All Blacks expecting the best of France despite split reports

CARDIFF (Reuters) - New Zealand are determined not to be distracted by reports of splits in the France camp ahead of their Rugby World Cup quarter-final and are expecting a fierce battle, assistant coach Ian Foster said on Friday.





France captain Thierry Dusautoir was forced to deny reports in the French media on Friday that the team had ostracised head coach Philippe Saint-Andre in the lead-up to Saturday's clash with the world champions.

Talks of rifts in the France squad are a regular feature of World Cup campaigns, however, and Foster said holders New Zealand were paying no notice at all.

"We're expecting the French team to be very, very fired up to be at Cardiff, it's obviously a goal of theirs, that they've shown before, that they can rise to the big occasion," he told reporters at the Millennium Stadium.

"We're expecting the best of them and that's been the focus of our preparations all week."

The clash to determine which of the teams plays Wales or South Africa in the semi-finals is a rematch of the 2011 World Cup final, in which the All Blacks edged a determined French side 8-7 in Auckland.

New Zealand have famously not always had their own way against the French at rugby's showpiece tournament, however, and were defeated in the knockout stages of the 1999 and 2007 World Cups.
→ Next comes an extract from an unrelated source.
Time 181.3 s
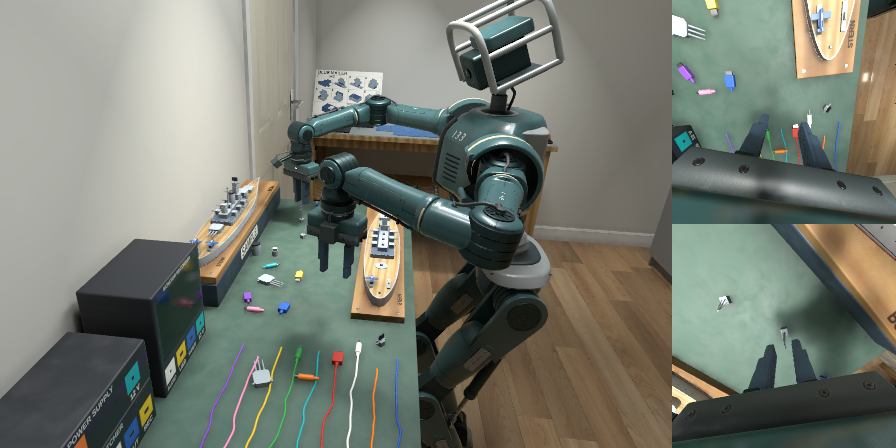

The astonishing 20-18 upset in 2007 also came in the quarter-finals at Cardiff and was the last defeat New Zealand suffered in a World Cup match.
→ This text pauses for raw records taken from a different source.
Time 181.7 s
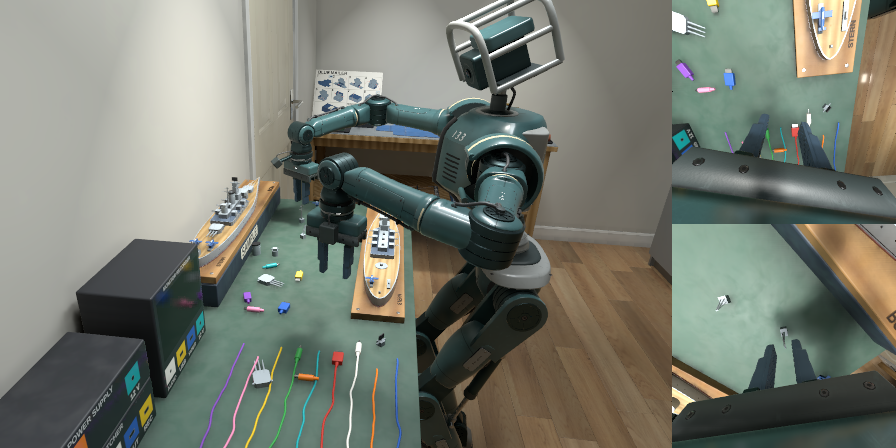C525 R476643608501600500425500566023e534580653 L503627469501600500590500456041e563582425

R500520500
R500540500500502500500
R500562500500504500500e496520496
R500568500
There have not been many losses in any tests for New Zealand in the intervening eight years and Richie McCaw suggested the lessons learned from that night had served the All Blacks well.

"Eight years ago is a long time and there's been plenty of rugby played since then," the All Blacks captain told reporters.

"There's only a couple of us played that day but I know for myself, disappointing day as that was, it's perhaps shaped the eight years since.

"Those days are the ones where you learn a few lessons (but) really not a lot of thought goes back that far, except acknowledging how tough quarter-finals are."

The experience of such a gut-wrenching defeat has certainly not soured McCaw to the Millennium Stadium as a venue.

"The Millennium Stadium's one of the best places to play rugby," he added.

"I've experienced the atmosphere over the years and I expect tomorrow to be exactly the same. Plenty of noise from the Kiwis would be great."